Did I need an angiogram?
Did I adequately assess the patient’s coagulation potential?
Did I need to exclude a venous thrombosis?
Did I know about any previous operations, scars, or irradiation?
Were the type, size, and positioning of the flap properly planned?
Recipient vessels/anastomosis
Were there atherosclerotic changes?
Was there poor arterial outflow suggesting a proximal problem?
Did I need to perform the Fogarty maneuver on the artery?
Was it necessary to go more proximal using an interpositional graft to avoid the zone of injury?
Did I injure the vessel during preparation?
Was I satisfied with my technical performance during the anastomosis? Did I see every stitch?
Was it possible to improve the exposure of the vessels during anastomosis?
Was end-to-end or end-to-side anastomosis the best option?
Was there any tension or kinking of the vessels?
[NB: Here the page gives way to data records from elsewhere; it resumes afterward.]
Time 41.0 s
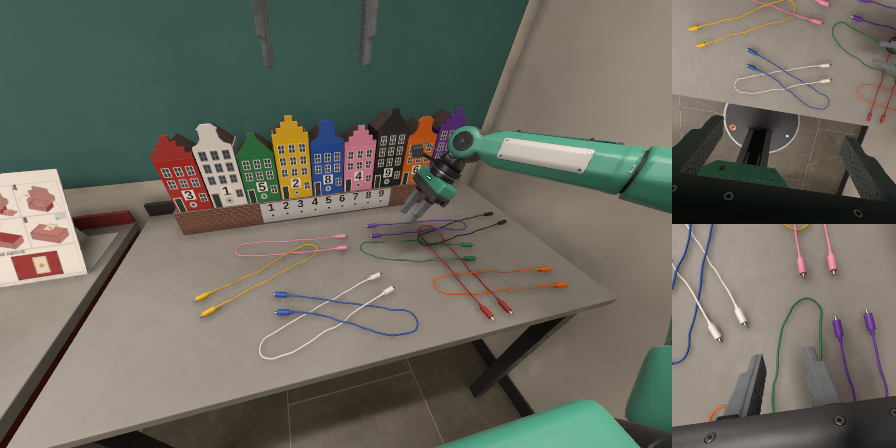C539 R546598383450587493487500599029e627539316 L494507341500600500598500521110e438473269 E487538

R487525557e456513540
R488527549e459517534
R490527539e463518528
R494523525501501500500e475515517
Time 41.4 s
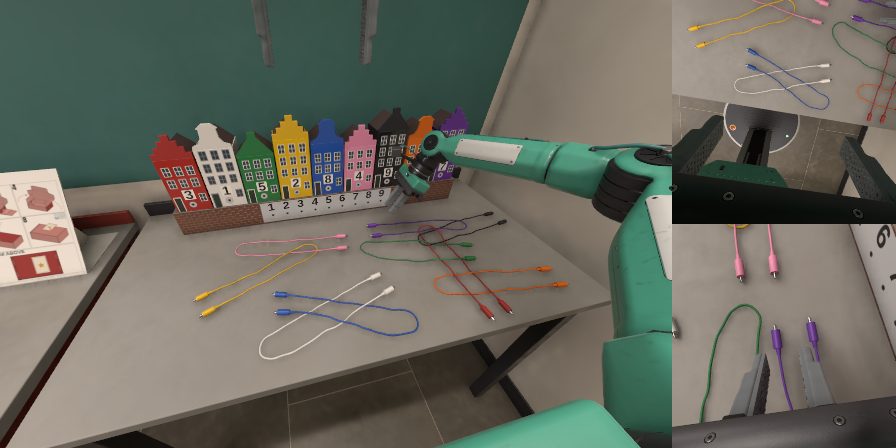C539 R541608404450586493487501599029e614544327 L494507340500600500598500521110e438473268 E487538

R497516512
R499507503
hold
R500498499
Did I irrigate with heparin?
Was there any vasospasm?
Should I have used papaverine or Xylocaine?
Was the room/patient warm enough?
Was the patient’s blood pressure adequate?
Were there any external constricting fascial bands or muscles compressing the vessels?
Coagulation/thrombosis
Was the operation performed in the acute posttraumatic period?
Was I satisfied with the coagulation of bleeding points?
Was there any thrombosis?
Intraoperative positioning
Were the exposure and approach to the vessels optimal?
Was it possible to operate in two teams and thus shorten the operating time?
Was it possible to improve the positioning of the surgeon during anastomosis?
Postoperative care
Was the patient hypovolemic, hypotonic, or hypothermic?
Was patient/flap positioning appropriate?
Was there any pressure on the proximal extremity/vessels?
Would it have been preferable to use an external fixator?
Was there pressure on the flap’s pedicle?
Were the flap’s perfusion and positioning adequately monitored (hourly)?
Would it have been preferable to use a Cook Doppler probe or a similar device?
Was the anticoagulation therapy adequate? Would full heparinization have helped?
Were there problems with patient compliance?
Revision
Was the thrombosis recognized early enough?
Was the revision performed immediately?
Would a different revision strategy have been preferable?
Surgeon
Would referral to another surgeon be appropriate?